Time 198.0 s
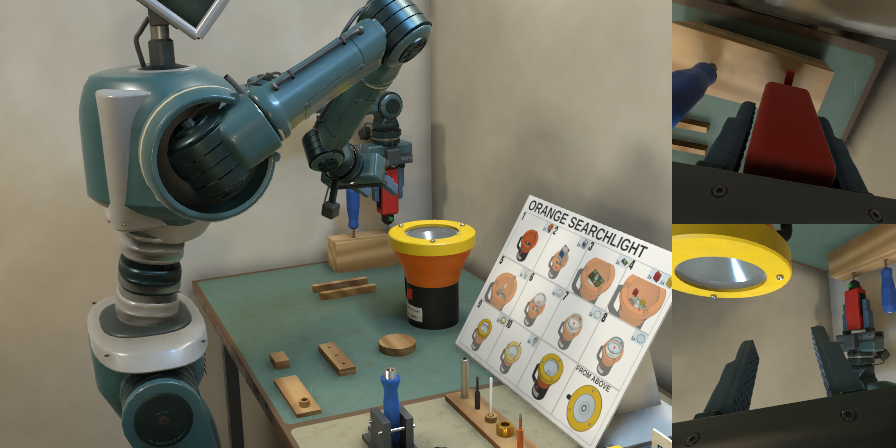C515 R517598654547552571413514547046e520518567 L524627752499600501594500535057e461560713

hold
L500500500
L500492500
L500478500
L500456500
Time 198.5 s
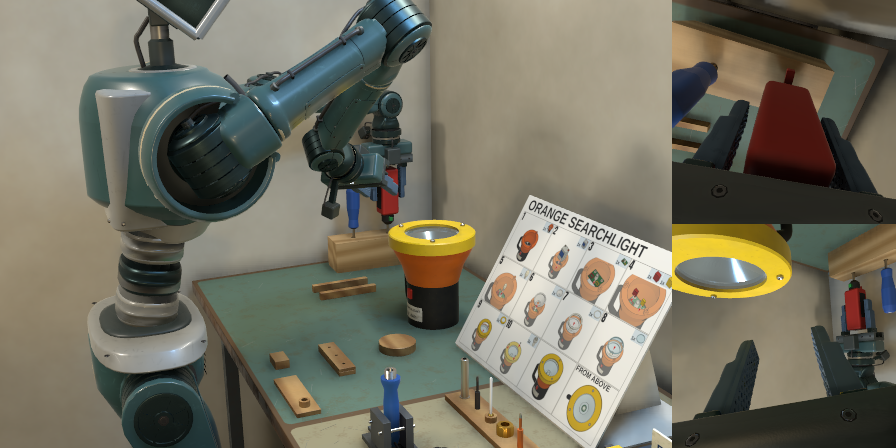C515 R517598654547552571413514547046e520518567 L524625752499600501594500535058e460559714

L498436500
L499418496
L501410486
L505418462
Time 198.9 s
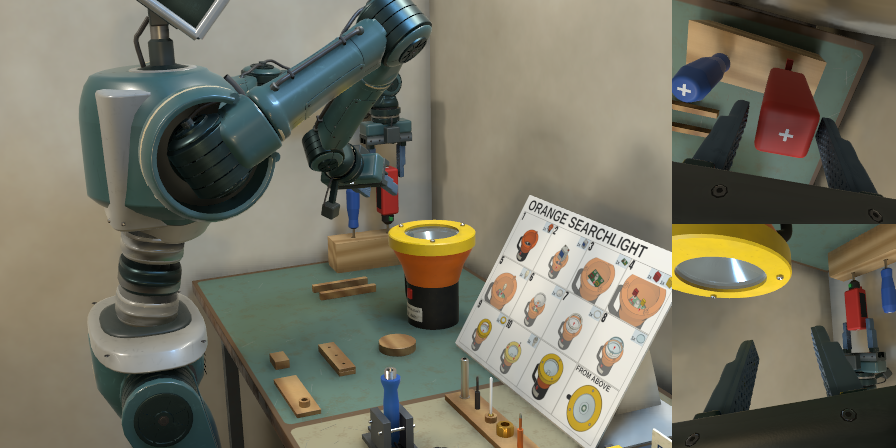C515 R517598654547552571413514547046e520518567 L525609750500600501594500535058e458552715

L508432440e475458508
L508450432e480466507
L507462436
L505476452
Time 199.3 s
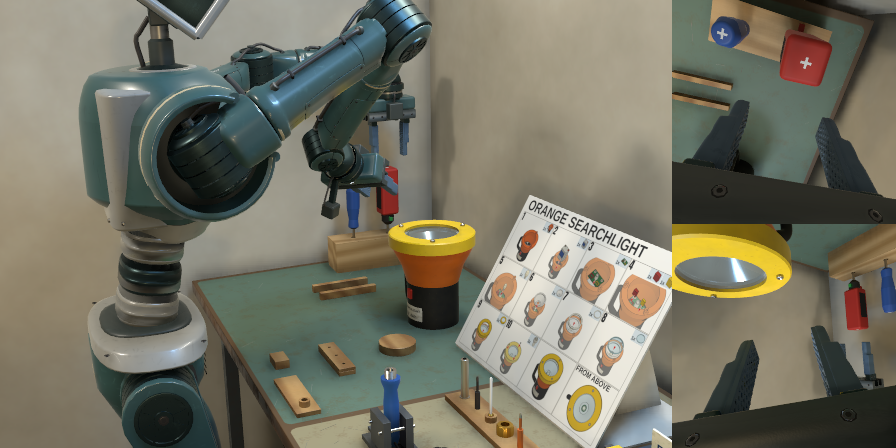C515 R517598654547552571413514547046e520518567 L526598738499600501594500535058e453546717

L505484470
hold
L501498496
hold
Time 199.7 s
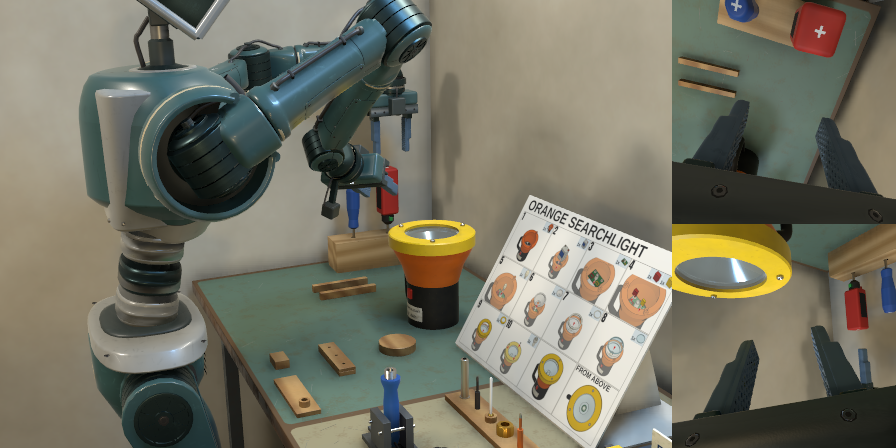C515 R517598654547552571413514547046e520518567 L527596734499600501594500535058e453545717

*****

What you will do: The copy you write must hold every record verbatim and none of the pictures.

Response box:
Time 198.0 s
C515 R517598654547552571413514547046e520518567 L524627752499600501594500535057e461560713

hold
L500500500
L500492500
L500478500
L500456500
Time 198.5 s
C515 R517598654547552571413514547046e520518567 L524625752499600501594500535058e460559714

L498436500
L499418496
L501410486
L505418462
Time 198.9 s
C515 R517598654547552571413514547046e520518567 L525609750500600501594500535058e458552715

L508432440e475458508
L508450432e480466507
L507462436
L505476452
Time 199.3 s
C515 R517598654547552571413514547046e520518567 L526598738499600501594500535058e453546717

L505484470
hold
L501498496
hold
Time 199.7 s
C515 R517598654547552571413514547046e520518567 L527596734499600501594500535058e453545717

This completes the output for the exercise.